Monday, February 22, 2016

Troubleshooting-Hardware

Hardware/Interface/ARP/Routing/Connections/CPU/RAM


cat /proc/cpuinfo | egrep "MHz|model name"
cat /proc/meminfo | grep MemTotal
 /usr/sbin/dmidecode | grep "Product Name"
         


dmidecode | egrep -i "serial|product"
clish -c "show asset all"
clish -c "show sysenv all"
(same as cisco show env)

For the CPU details use cat /proc/cpuinfo
For the RAM details use cat /proc/meminfo | grep MemTotal

The output of the dmesg command and the /var/log/ should examined for hardware errors
and Critical error messages and logs    can be also very helpful

Example of errors in var/log/messages  :
wd0: interrupt timeout:
wd0: status 58<seekdone,drq> error 0


HOW DO I SHUT AND UNSHUT AN INTERFACE
#ifconfig <interface name > down
#ifconfig <interface name > up

netstat -i
more /etc/sysconfig/hwconf | grep eth* | grep -v detached 
(to find mac)
cpstat os -f ifconfig  ( interface ip /mac/mtu/description)
ifconfig -a  (ifconfig eth4)
cphaprob -a if (only for claster)
fw ctl iflist   (which lists just the interface names and number ,used for some fwmonitor cap)
fw getifs    (summary display of IP addresses per interface)
ethtool -S eth0  (to see errors on interface )
ip add show
clish -c "show interface eth1"
clish -c "show configuration interface"
NOTE:you can monitor for errors on interface using watch command 
watch -n 1 "netstat -i"

by default it is 2 sec and with -n you can specify time 
watch -n 0.1 "cphaprob -a if"
watch -n 1 " ethtool -S eth1 | grep errors "


To check speed and duplex on all interfaces script:
for ii in $(ifconfig | awk ' /Ethernet/ {print $1}') ;do ethtool $ii; done | egrep  'eth|Speed|Duplex'

To see 4 top talkers on interface (in this case eth0)
tcpdump -tnn -c 20000 -i eth1 | awk -F "." '{print $1"."$2"."$3"."$4}' | sort | uniq -c | sort -nr | awk ' $1 > 100 '

fw monitor -e “bad_nets = static {<194.1.0.0,194.1.255.255>} ;accept src in bad_nets and ifid=0;” (ifid ve can see in (fw ctl iflist ) command)
packets originated in range of networks 194.1.0.0 – 194.1.255.255 and captured on interface eth3 only


Test ARP
arping -I eth1 1.1.1.1  (def is eth0)
arping -s <source ip> 10.0.01  (in case you have multiple ip on interface )
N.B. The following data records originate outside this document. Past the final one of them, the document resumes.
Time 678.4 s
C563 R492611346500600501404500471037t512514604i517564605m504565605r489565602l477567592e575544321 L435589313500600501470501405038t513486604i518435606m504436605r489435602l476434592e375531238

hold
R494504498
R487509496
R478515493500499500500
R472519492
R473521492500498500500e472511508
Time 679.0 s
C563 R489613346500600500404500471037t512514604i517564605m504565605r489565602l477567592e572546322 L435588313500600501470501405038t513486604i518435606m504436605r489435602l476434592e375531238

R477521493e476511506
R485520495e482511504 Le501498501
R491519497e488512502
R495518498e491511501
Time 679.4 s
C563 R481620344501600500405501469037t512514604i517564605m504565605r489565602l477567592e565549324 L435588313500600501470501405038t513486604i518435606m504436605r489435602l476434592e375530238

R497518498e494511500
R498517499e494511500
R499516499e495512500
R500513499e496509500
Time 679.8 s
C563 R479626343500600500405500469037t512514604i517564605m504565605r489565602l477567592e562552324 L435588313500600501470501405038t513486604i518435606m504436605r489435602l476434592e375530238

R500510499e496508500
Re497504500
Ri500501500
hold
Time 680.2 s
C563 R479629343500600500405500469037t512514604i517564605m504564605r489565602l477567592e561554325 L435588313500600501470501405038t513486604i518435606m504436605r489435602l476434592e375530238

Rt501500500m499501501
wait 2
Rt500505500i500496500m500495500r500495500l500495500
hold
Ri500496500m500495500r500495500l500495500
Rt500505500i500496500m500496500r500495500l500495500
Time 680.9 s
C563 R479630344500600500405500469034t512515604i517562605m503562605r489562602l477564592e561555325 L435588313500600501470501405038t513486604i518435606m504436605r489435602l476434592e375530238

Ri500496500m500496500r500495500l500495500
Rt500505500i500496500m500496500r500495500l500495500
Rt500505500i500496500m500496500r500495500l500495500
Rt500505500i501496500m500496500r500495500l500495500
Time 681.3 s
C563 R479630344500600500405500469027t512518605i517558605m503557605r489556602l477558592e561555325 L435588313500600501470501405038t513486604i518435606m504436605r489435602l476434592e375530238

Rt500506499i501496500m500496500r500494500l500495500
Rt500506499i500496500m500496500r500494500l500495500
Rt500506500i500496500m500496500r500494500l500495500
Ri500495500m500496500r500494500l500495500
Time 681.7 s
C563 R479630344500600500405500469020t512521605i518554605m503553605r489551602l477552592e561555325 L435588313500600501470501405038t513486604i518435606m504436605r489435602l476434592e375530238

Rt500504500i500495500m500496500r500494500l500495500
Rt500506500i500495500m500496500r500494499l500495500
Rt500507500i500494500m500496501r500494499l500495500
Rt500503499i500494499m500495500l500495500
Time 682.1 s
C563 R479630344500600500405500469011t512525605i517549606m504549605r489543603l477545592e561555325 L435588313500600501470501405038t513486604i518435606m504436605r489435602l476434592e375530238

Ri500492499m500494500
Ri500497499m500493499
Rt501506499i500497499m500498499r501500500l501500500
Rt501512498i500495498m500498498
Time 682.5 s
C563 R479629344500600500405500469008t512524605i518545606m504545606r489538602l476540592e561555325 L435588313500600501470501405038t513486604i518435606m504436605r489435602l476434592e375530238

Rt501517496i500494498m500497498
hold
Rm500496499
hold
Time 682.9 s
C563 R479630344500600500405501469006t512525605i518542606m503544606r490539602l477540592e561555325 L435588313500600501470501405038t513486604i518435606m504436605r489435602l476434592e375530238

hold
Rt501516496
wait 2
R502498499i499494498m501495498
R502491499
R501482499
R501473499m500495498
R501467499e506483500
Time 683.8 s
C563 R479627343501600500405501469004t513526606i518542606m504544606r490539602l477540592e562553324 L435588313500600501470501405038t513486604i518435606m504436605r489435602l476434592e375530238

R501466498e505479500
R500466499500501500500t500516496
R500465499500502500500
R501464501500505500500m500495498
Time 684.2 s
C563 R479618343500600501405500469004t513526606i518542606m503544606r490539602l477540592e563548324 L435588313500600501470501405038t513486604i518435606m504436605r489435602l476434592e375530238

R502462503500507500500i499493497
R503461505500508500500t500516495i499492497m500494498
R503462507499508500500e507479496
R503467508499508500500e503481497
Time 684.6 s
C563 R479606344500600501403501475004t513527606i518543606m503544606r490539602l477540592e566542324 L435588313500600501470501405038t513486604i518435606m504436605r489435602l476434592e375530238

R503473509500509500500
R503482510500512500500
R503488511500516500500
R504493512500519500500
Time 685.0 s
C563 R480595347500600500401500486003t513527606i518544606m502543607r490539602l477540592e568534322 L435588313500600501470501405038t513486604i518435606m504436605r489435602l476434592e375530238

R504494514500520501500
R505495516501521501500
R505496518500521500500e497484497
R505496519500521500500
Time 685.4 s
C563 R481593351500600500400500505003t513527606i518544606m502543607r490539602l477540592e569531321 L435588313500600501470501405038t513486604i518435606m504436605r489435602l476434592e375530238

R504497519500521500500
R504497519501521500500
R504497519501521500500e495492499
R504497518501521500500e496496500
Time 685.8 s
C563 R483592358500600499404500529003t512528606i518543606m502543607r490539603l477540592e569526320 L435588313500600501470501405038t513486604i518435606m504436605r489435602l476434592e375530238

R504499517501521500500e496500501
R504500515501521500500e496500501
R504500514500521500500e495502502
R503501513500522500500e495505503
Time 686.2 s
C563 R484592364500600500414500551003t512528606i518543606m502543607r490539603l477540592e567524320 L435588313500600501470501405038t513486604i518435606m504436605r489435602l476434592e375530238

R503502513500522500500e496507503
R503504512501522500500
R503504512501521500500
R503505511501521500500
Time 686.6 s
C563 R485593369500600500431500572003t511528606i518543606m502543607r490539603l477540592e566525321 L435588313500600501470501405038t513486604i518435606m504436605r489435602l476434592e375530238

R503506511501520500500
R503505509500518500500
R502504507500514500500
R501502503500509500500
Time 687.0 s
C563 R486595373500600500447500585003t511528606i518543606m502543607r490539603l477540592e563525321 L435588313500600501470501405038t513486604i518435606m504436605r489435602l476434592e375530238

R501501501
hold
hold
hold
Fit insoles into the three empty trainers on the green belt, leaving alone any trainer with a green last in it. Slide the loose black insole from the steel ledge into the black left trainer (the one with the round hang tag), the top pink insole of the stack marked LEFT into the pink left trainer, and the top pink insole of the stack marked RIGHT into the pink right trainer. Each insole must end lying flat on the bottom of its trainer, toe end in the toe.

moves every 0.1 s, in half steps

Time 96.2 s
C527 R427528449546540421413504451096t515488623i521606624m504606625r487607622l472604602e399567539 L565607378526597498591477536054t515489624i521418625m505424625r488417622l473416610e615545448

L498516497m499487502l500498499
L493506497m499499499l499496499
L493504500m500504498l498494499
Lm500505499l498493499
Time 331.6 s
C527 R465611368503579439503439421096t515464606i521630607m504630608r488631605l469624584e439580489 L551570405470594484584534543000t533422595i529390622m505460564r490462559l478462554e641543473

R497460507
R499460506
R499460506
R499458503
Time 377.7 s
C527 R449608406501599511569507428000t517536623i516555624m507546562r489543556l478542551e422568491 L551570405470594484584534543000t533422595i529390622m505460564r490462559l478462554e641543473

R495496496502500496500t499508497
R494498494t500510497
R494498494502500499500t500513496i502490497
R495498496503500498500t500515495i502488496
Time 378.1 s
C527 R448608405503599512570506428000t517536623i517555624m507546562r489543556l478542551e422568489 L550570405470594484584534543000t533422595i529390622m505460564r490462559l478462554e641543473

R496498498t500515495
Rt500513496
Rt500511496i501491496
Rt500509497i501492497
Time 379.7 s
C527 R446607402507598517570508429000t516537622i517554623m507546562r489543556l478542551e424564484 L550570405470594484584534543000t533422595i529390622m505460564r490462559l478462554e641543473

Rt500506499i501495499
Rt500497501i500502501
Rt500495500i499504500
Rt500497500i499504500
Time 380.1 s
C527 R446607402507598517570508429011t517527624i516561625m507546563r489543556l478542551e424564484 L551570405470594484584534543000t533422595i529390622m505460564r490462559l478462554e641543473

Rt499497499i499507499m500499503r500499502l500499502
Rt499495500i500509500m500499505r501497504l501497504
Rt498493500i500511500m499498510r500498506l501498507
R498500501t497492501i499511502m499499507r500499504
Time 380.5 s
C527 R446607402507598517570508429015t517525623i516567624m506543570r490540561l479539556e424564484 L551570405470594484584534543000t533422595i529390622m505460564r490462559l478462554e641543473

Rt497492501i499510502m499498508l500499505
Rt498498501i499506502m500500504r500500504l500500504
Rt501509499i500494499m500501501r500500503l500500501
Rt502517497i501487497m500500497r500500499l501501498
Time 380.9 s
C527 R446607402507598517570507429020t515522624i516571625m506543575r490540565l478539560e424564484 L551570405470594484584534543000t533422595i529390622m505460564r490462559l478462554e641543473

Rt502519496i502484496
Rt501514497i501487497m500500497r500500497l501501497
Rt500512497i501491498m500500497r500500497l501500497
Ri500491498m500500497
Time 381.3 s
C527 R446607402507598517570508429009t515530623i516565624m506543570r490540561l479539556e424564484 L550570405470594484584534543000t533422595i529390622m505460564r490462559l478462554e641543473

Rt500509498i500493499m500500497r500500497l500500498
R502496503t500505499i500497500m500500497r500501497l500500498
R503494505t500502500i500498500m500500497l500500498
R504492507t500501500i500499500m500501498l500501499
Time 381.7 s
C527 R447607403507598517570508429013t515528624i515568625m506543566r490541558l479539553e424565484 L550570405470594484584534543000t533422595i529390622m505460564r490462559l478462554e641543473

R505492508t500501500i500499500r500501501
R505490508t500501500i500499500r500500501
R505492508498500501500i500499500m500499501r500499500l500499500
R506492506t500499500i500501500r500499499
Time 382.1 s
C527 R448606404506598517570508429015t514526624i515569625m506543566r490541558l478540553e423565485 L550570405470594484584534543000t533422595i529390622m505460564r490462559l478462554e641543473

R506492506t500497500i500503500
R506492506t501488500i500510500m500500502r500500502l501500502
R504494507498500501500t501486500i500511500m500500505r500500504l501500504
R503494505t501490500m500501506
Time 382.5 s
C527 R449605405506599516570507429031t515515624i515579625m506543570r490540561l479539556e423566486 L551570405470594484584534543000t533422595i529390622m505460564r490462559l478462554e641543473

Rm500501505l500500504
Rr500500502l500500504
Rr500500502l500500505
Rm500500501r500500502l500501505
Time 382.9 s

arp -an | wc -l   or   arp -av | grep Entries  (to see number of arp )
arp -i eth6   (to see all arp on eth6)
cd /proc/net/arp
clish -c "show configuration arp"
clish -c "show arp table cache-size"  (Default: 1024, Range: 1024-16384)
clish -c "show arp static all"
clish -c "show arp dynamic all" | grep 1.1.1.1
clish -c "show arp proxy all"
ip neigh show

Flush arp entry for host 10.20.30.40
arp -d 10.20.30.40

Flush all arp enties on interface eth0:
ip neigh flush dev eth0

Flush arp entry for host 10.20.30.40:
ip neigh flush 10.20.30.40

Flush arp entry for all hosts in network 192.168.0.0/24
ip neigh flush 192.168.0.0/24

Clear all arp table
clish
delete arp dynamic all

To check is any manual proxy arp configured :
$FWDIR/conf/local.arp

To change arp config :
clish
set arp table cache-size VALUE


Troubleshoot Gaia Routing
General Commands:

ip route show to match x.x.x.x
ip route get x.x.x.x
clish -c"show route destination  x.x.x.x "
show route (in iclid shell)
netstat -rn | grep x.x.x.x
netstat -rn | wc -l (number of routes)
cpstat os -f routing
clish -c "show configuration ospf"
clish -c "show configuration static-route"


Add route
set static-route VALUE nexthop blackhole
set static-route VALUE nexthop gateway address VALUE off
set static-route VALUE nexthop gateway address VALUE on
set static-route VALUE nexthop reject
set static-route VALUE off



Restart Routing Process
ps auxw | grep -v grep | grep -E "PID|routed" (to see is process running)
drouter stop && drouter start
drouter start           -       Start Dynamic Routing daemon
drouter stop            -      Stop Dynamic Routing daemon

tellpm process:routed t    (start routing process)    (survives reboot)
tellpm process:routed     (stop routing process)    (survives reboot)


cat /proc/cpuinfo
cpstat -f cpu os
cpstat -f multi_cpu os
cpstat os -f perf
ps auxwf
vmstat 2 5
top

Note: This shows drops due to the CPU not being able to cope
watch -n 1 "ethtool -S eth1 | grep rx_no_buffer_count 


 top explanation

%us:Time spent running non-kernel code (User)
%sy: Time spent running kernel code (System)
%ni: Nice time
%id: Time spent idle
%wa: Time spent waiting for IO
%hi: hardware interrupt
%si: Software interrupt
%st: stealth time (Involuntary wait time)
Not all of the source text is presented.